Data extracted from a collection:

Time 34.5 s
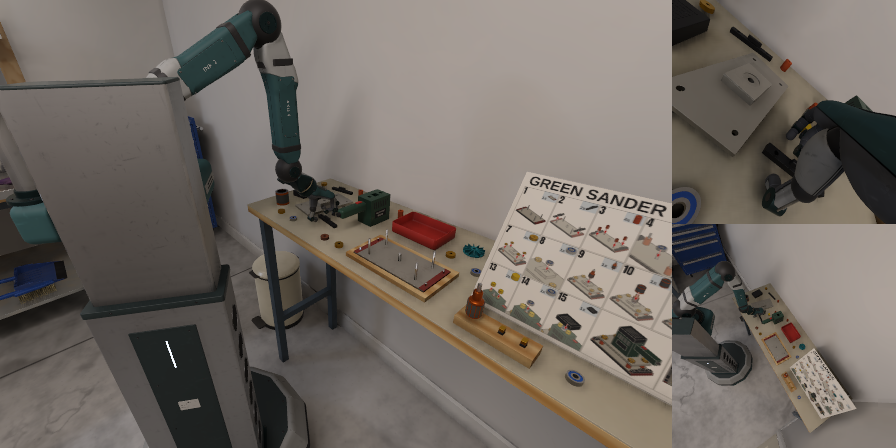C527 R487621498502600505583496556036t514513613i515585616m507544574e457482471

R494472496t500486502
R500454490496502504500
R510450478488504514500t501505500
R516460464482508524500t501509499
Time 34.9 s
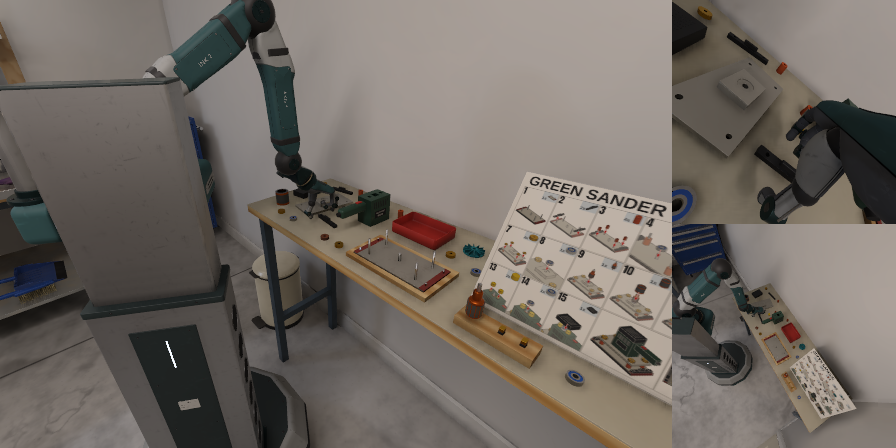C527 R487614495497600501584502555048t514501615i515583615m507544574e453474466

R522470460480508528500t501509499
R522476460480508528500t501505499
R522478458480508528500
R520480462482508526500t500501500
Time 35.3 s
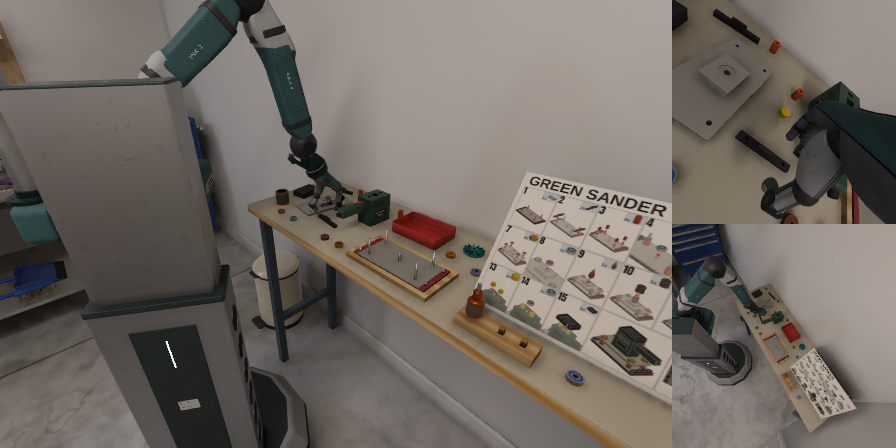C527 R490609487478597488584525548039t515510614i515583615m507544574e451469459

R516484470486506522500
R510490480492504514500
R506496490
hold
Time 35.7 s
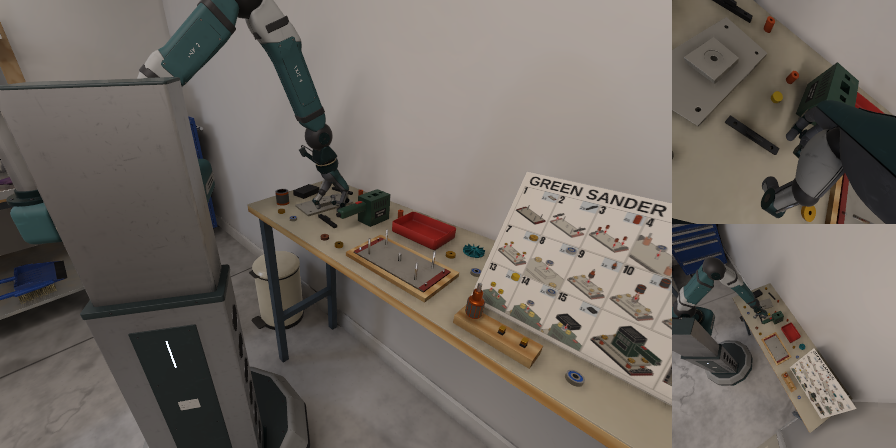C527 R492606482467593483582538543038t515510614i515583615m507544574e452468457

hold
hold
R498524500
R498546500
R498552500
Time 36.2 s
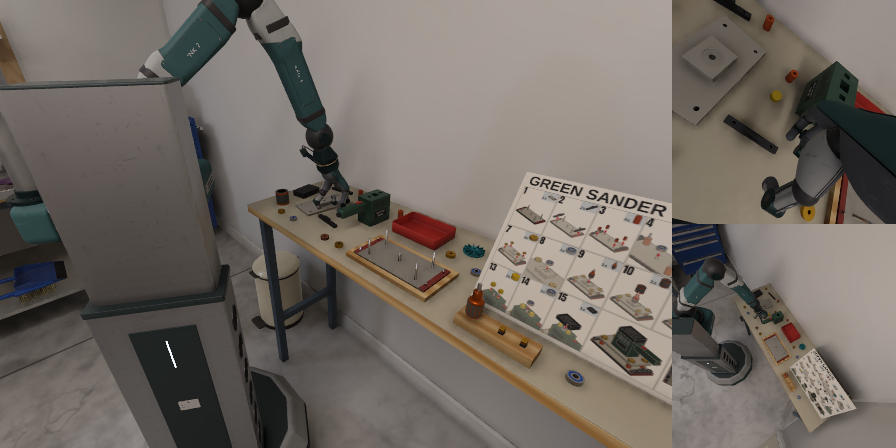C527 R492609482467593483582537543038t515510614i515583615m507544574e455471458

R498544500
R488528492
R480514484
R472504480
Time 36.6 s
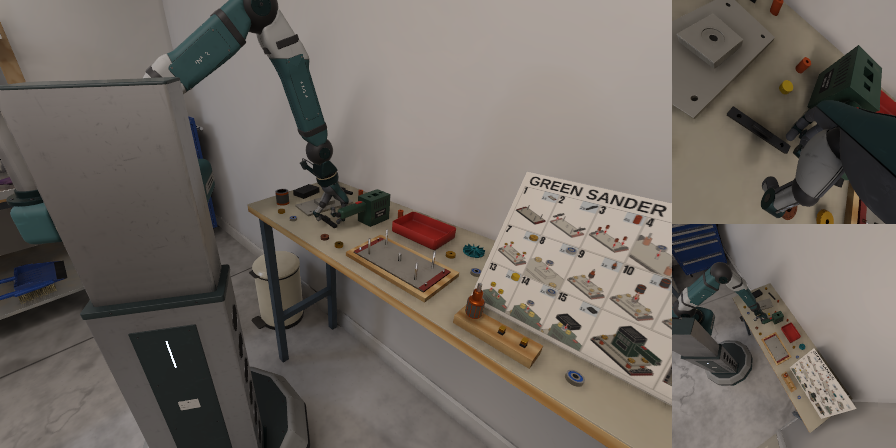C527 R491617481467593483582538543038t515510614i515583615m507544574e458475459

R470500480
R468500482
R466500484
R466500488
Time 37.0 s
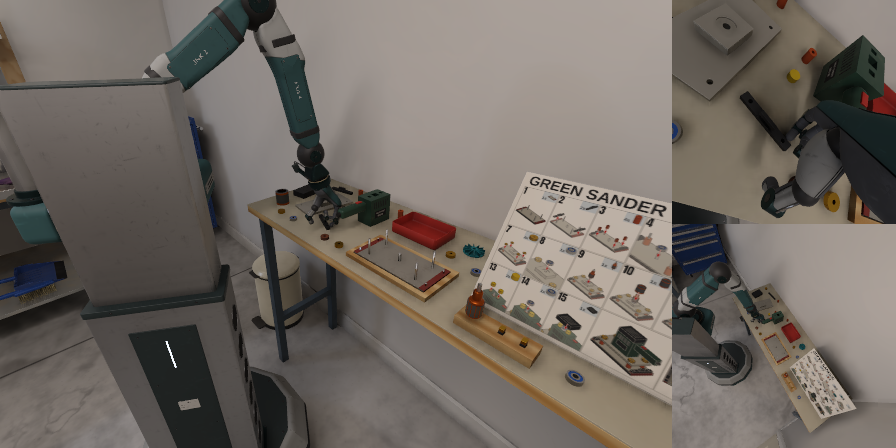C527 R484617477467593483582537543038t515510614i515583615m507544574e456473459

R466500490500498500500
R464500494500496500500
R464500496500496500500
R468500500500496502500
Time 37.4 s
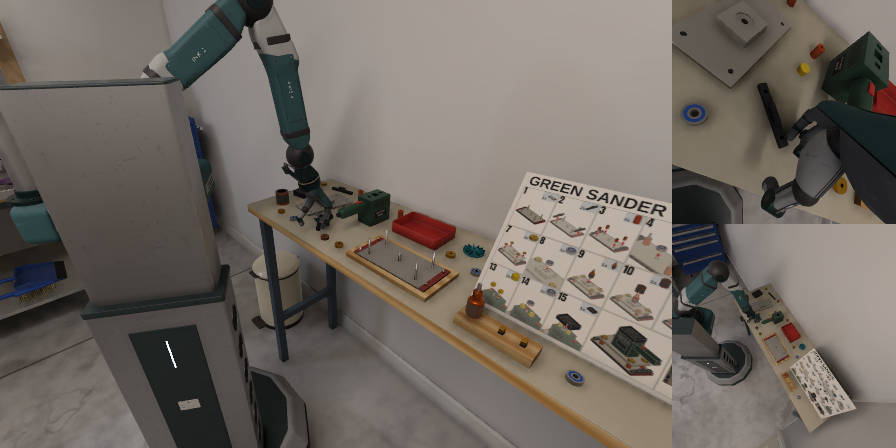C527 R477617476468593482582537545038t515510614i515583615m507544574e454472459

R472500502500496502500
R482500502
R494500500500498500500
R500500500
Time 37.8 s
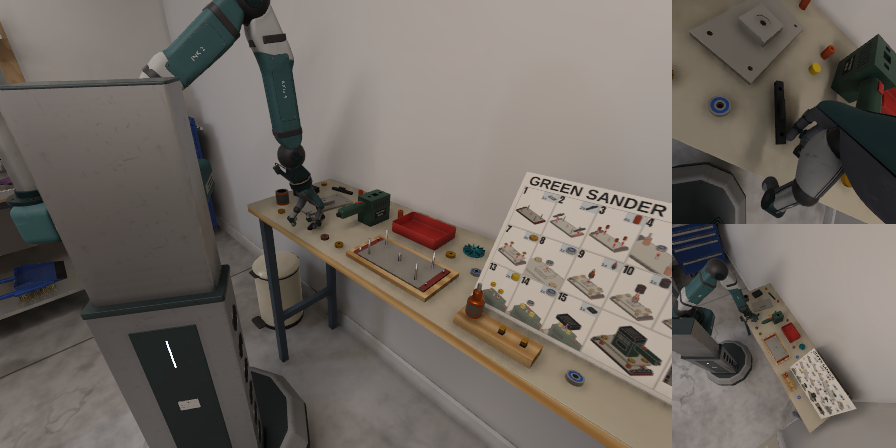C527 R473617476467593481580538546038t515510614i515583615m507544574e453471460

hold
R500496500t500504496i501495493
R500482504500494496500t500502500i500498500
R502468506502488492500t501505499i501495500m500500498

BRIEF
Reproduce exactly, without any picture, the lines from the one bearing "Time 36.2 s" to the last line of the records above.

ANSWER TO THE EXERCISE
Time 36.2 s
C527 R492609482467593483582537543038t515510614i515583615m507544574e455471458

R498544500
R488528492
R480514484
R472504480
Time 36.6 s
C527 R491617481467593483582538543038t515510614i515583615m507544574e458475459

R470500480
R468500482
R466500484
R466500488
Time 37.0 s
C527 R484617477467593483582537543038t515510614i515583615m507544574e456473459

R466500490500498500500
R464500494500496500500
R464500496500496500500
R468500500500496502500
Time 37.4 s
C527 R477617476468593482582537545038t515510614i515583615m507544574e454472459

R472500502500496502500
R482500502
R494500500500498500500
R500500500
Time 37.8 s
C527 R473617476467593481580538546038t515510614i515583615m507544574e453471460

hold
R500496500t500504496i501495493
R500482504500494496500t500502500i500498500
R502468506502488492500t501505499i501495500m500500498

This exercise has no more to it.